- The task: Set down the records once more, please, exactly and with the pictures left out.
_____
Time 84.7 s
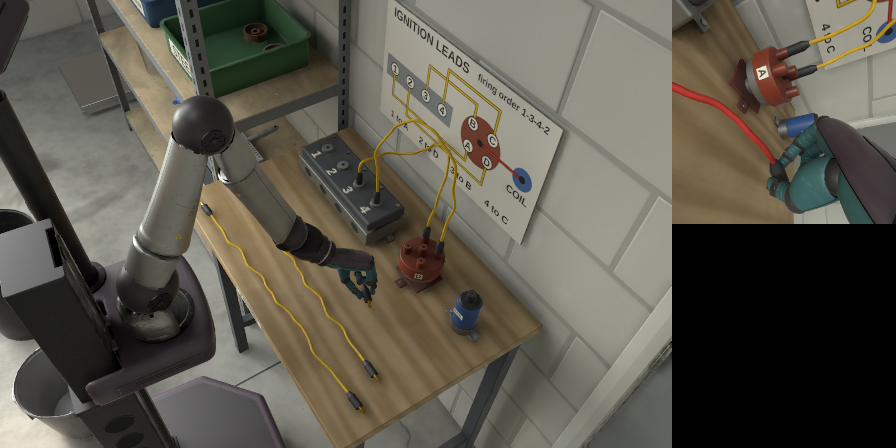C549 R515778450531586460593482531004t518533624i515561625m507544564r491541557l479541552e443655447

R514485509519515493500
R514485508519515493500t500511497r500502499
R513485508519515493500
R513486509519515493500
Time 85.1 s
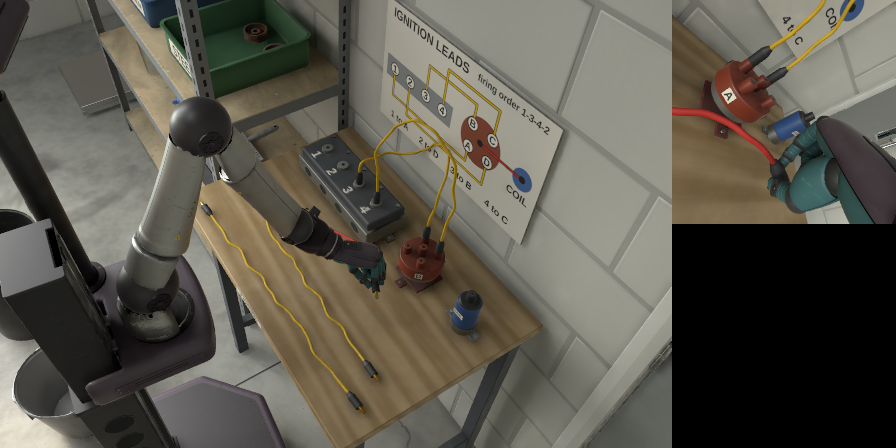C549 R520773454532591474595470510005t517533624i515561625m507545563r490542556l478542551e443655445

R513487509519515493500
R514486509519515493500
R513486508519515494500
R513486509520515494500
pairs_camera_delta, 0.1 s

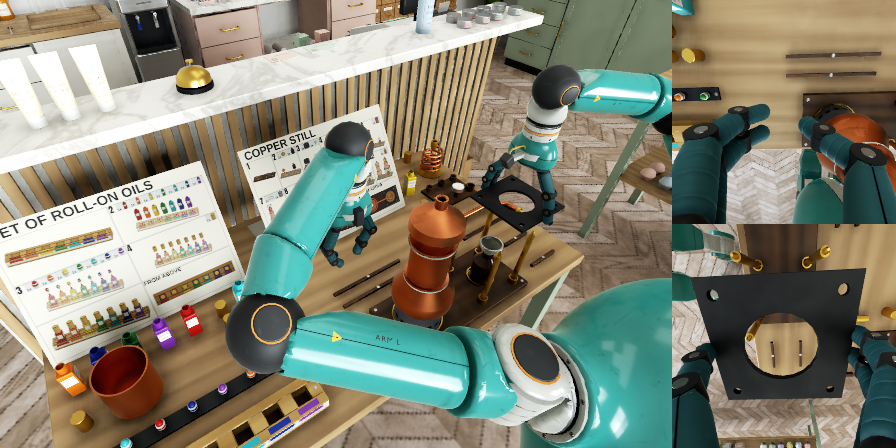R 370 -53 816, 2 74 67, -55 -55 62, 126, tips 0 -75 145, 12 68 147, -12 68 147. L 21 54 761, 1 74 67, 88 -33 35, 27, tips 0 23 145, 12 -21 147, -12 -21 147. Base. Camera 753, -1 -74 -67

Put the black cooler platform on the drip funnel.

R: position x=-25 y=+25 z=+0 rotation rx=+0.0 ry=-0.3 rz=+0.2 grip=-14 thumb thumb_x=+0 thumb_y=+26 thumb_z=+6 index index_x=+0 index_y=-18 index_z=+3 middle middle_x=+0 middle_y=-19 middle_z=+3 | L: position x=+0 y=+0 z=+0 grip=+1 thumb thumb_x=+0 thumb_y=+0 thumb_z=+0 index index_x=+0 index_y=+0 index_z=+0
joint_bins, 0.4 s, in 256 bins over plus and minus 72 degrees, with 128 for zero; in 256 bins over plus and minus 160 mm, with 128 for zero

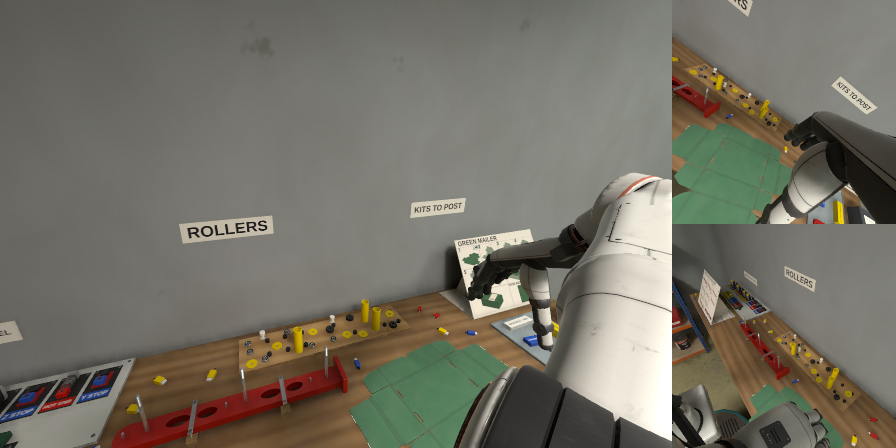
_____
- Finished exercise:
Time 84.7 s
C549 R515778450531586460593482531004t518533624i515561625m507544564r491541557l479541552e443655447

R514485509519515493500
R514485508519515493500t500511497r500502499
R513485508519515493500
R513486509519515493500
Time 85.1 s
C549 R520773454532591474595470510005t517533624i515561625m507545563r490542556l478542551e443655445

R513487509519515493500
R514486509519515493500
R513486508519515494500
R513486509520515494500
pairs_camera_delta, 0.1 s

R 370 -53 816, 2 74 67, -55 -55 62, 126, tips 0 -75 145, 12 68 147, -12 68 147. L 21 54 761, 1 74 67, 88 -33 35, 27, tips 0 23 145, 12 -21 147, -12 -21 147. Base. Camera 753, -1 -74 -67

Put the black cooler platform on the drip funnel.

R: position x=-25 y=+25 z=+0 rotation rx=+0.0 ry=-0.3 rz=+0.2 grip=-14 thumb thumb_x=+0 thumb_y=+26 thumb_z=+6 index index_x=+0 index_y=-18 index_z=+3 middle middle_x=+0 middle_y=-19 middle_z=+3 | L: position x=+0 y=+0 z=+0 grip=+1 thumb thumb_x=+0 thumb_y=+0 thumb_z=+0 index index_x=+0 index_y=+0 index_z=+0
joint_bins, 0.4 s, in 256 bins over plus and minus 72 degrees, with 128 for zero; in 256 bins over plus and minus 160 mm, with 128 for zero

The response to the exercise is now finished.